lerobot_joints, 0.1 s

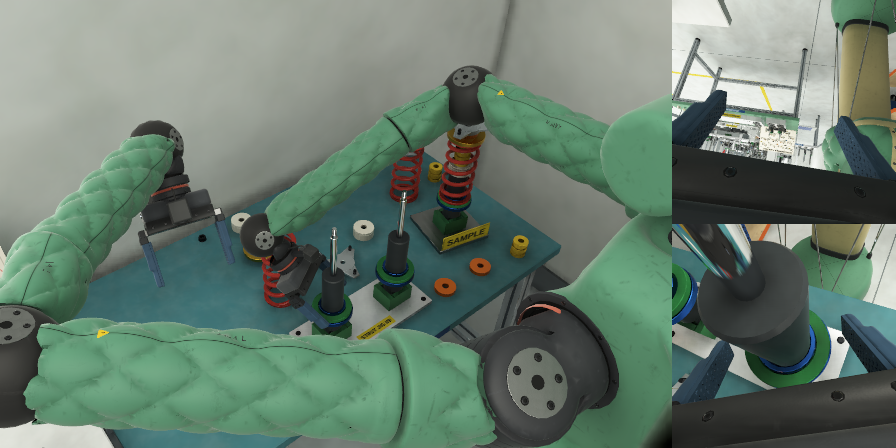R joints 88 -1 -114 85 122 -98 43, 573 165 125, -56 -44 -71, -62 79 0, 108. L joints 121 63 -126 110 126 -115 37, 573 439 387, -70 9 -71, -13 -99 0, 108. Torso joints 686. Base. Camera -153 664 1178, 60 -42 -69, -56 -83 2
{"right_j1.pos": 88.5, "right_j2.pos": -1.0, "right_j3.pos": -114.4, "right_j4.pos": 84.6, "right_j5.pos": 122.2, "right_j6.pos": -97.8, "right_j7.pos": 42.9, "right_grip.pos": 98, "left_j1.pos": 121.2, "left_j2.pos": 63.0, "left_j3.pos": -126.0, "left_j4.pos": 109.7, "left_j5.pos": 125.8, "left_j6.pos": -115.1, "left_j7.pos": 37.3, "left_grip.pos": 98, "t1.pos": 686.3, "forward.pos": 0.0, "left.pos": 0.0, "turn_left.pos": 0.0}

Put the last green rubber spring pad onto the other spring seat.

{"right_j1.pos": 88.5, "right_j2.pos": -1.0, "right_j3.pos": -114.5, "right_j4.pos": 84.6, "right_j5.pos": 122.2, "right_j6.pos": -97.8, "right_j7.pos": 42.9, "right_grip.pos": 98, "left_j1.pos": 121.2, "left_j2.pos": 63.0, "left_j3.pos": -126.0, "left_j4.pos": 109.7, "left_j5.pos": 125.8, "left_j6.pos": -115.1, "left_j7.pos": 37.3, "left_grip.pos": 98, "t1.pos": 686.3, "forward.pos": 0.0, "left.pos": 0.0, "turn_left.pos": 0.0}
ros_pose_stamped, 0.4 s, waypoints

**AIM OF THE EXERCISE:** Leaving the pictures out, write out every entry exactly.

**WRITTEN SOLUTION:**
lerobot_joints, 0.1 s

R joints 88 -1 -114 85 122 -98 43, 573 165 125, -56 -44 -71, -62 79 0, 108. L joints 121 63 -126 110 126 -115 37, 573 439 387, -70 9 -71, -13 -99 0, 108. Torso joints 686. Base. Camera -153 664 1178, 60 -42 -69, -56 -83 2
{"right_j1.pos": 88.5, "right_j2.pos": -1.0, "right_j3.pos": -114.4, "right_j4.pos": 84.6, "right_j5.pos": 122.2, "right_j6.pos": -97.8, "right_j7.pos": 42.9, "right_grip.pos": 98, "left_j1.pos": 121.2, "left_j2.pos": 63.0, "left_j3.pos": -126.0, "left_j4.pos": 109.7, "left_j5.pos": 125.8, "left_j6.pos": -115.1, "left_j7.pos": 37.3, "left_grip.pos": 98, "t1.pos": 686.3, "forward.pos": 0.0, "left.pos": 0.0, "turn_left.pos": 0.0}

Put the last green rubber spring pad onto the other spring seat.

{"right_j1.pos": 88.5, "right_j2.pos": -1.0, "right_j3.pos": -114.5, "right_j4.pos": 84.6, "right_j5.pos": 122.2, "right_j6.pos": -97.8, "right_j7.pos": 42.9, "right_grip.pos": 98, "left_j1.pos": 121.2, "left_j2.pos": 63.0, "left_j3.pos": -126.0, "left_j4.pos": 109.7, "left_j5.pos": 125.8, "left_j6.pos": -115.1, "left_j7.pos": 37.3, "left_grip.pos": 98, "t1.pos": 686.3, "forward.pos": 0.0, "left.pos": 0.0, "turn_left.pos": 0.0}
ros_pose_stamped, 0.4 s, waypoints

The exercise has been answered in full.